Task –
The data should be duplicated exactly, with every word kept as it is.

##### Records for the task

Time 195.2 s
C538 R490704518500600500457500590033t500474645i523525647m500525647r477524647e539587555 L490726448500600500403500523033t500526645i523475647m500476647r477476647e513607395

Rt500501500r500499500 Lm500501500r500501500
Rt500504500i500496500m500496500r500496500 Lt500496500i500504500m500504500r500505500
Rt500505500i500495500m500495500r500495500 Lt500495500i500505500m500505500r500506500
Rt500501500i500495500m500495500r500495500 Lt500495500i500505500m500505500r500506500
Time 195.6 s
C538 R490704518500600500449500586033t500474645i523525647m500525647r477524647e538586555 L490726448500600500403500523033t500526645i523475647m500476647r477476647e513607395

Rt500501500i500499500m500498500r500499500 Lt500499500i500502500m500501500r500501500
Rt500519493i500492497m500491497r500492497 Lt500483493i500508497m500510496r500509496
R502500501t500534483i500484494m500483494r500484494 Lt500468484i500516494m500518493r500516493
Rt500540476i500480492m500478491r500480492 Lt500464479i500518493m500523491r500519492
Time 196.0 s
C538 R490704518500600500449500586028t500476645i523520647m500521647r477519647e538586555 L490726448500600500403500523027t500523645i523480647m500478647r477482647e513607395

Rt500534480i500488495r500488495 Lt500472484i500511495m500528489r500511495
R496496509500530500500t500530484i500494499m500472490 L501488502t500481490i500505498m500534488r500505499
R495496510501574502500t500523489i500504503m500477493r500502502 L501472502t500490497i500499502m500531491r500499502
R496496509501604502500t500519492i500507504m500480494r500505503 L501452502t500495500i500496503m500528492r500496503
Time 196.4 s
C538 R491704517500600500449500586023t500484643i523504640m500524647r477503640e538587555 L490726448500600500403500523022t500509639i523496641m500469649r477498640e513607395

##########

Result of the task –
Time 195.2 s
C538 R490704518500600500457500590033t500474645i523525647m500525647r477524647e539587555 L490726448500600500403500523033t500526645i523475647m500476647r477476647e513607395

Rt500501500r500499500 Lm500501500r500501500
Rt500504500i500496500m500496500r500496500 Lt500496500i500504500m500504500r500505500
Rt500505500i500495500m500495500r500495500 Lt500495500i500505500m500505500r500506500
Rt500501500i500495500m500495500r500495500 Lt500495500i500505500m500505500r500506500
Time 195.6 s
C538 R490704518500600500449500586033t500474645i523525647m500525647r477524647e538586555 L490726448500600500403500523033t500526645i523475647m500476647r477476647e513607395

Rt500501500i500499500m500498500r500499500 Lt500499500i500502500m500501500r500501500
Rt500519493i500492497m500491497r500492497 Lt500483493i500508497m500510496r500509496
R502500501t500534483i500484494m500483494r500484494 Lt500468484i500516494m500518493r500516493
Rt500540476i500480492m500478491r500480492 Lt500464479i500518493m500523491r500519492
Time 196.0 s
C538 R490704518500600500449500586028t500476645i523520647m500521647r477519647e538586555 L490726448500600500403500523027t500523645i523480647m500478647r477482647e513607395

Rt500534480i500488495r500488495 Lt500472484i500511495m500528489r500511495
R496496509500530500500t500530484i500494499m500472490 L501488502t500481490i500505498m500534488r500505499
R495496510501574502500t500523489i500504503m500477493r500502502 L501472502t500490497i500499502m500531491r500499502
R496496509501604502500t500519492i500507504m500480494r500505503 L501452502t500495500i500496503m500528492r500496503
Time 196.4 s
C538 R491704517500600500449500586023t500484643i523504640m500524647r477503640e538587555 L490726448500600500403500523022t500509639i523496641m500469649r477498640e513607395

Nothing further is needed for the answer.